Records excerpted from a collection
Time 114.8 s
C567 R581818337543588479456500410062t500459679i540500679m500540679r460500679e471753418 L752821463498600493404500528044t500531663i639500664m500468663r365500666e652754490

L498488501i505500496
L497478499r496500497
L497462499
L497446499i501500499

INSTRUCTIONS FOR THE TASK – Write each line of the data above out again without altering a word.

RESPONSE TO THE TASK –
Time 114.8 s
C567 R581818337543588479456500410062t500459679i540500679m500540679r460500679e471753418 L752821463498600493404500528044t500531663i639500664m500468663r365500666e652754490

L498488501i505500496
L497478499r496500497
L497462499
L497446499i501500499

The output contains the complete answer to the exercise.